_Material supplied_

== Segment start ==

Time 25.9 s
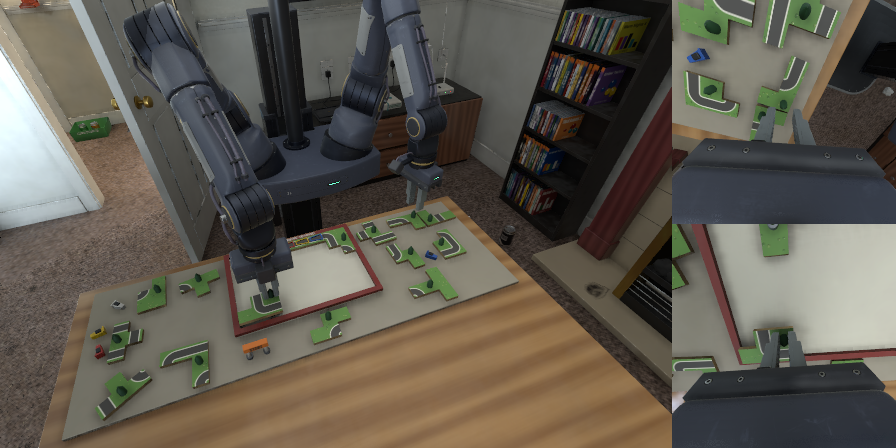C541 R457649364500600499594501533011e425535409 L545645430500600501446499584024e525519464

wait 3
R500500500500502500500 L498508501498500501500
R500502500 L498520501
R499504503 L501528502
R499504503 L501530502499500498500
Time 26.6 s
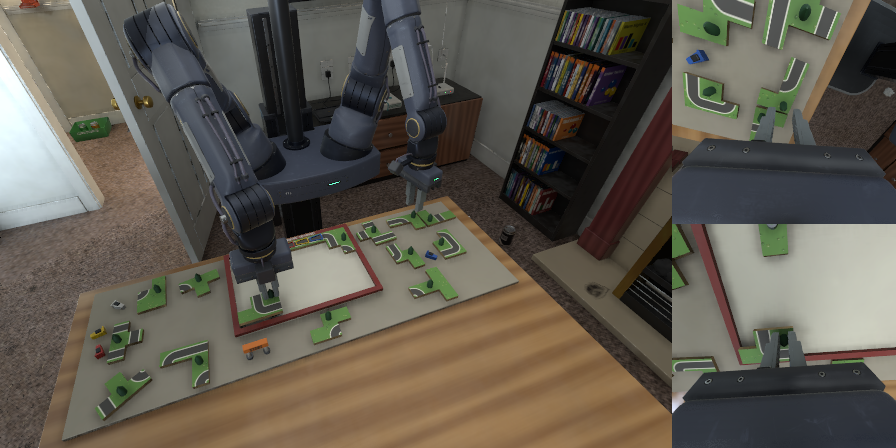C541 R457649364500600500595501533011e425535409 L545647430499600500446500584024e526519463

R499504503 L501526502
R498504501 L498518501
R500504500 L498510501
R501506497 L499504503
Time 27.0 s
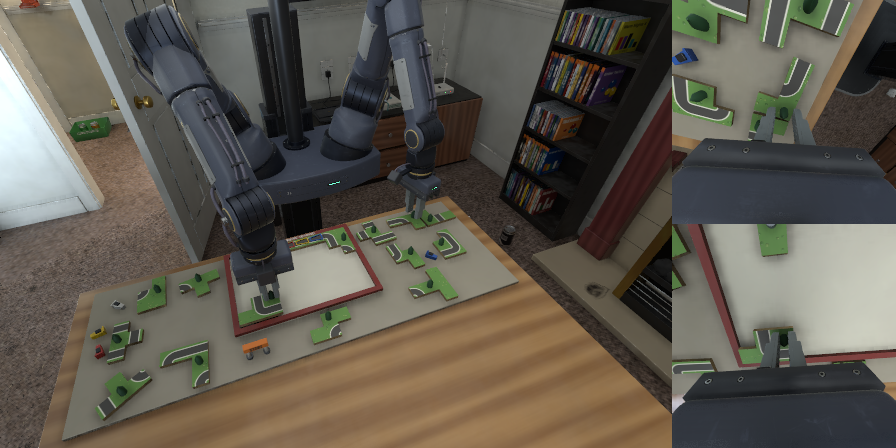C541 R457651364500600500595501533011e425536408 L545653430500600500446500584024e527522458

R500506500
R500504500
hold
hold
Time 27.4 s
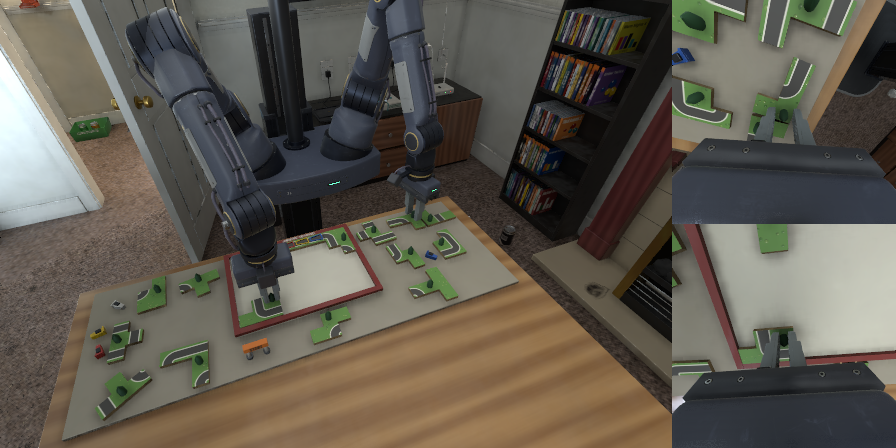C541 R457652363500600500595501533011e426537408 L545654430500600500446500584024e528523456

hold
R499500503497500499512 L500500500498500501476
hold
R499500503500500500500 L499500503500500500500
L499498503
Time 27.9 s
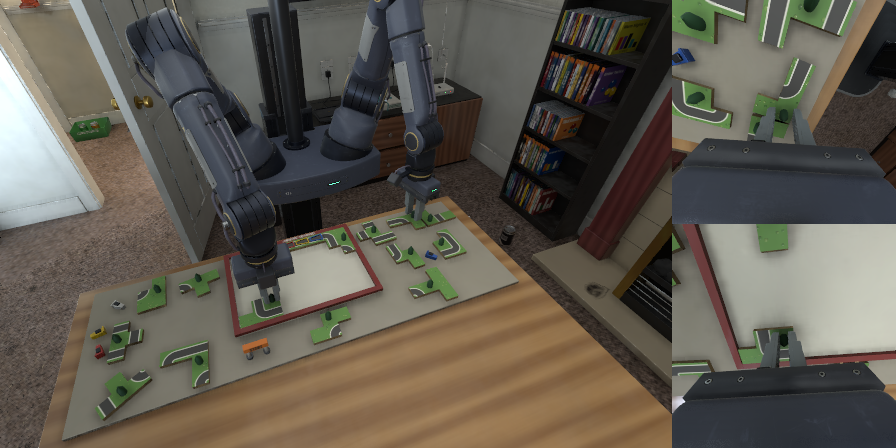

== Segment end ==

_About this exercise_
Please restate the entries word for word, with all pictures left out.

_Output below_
Time 25.9 s
C541 R457649364500600499594501533011e425535409 L545645430500600501446499584024e525519464

wait 3
R500500500500502500500 L498508501498500501500
R500502500 L498520501
R499504503 L501528502
R499504503 L501530502499500498500
Time 26.6 s
C541 R457649364500600500595501533011e425535409 L545647430499600500446500584024e526519463

R499504503 L501526502
R498504501 L498518501
R500504500 L498510501
R501506497 L499504503
Time 27.0 s
C541 R457651364500600500595501533011e425536408 L545653430500600500446500584024e527522458

R500506500
R500504500
hold
hold
Time 27.4 s
C541 R457652363500600500595501533011e426537408 L545654430500600500446500584024e528523456

hold
R499500503497500499512 L500500500498500501476
hold
R499500503500500500500 L499500503500500500500
L499498503
Time 27.9 s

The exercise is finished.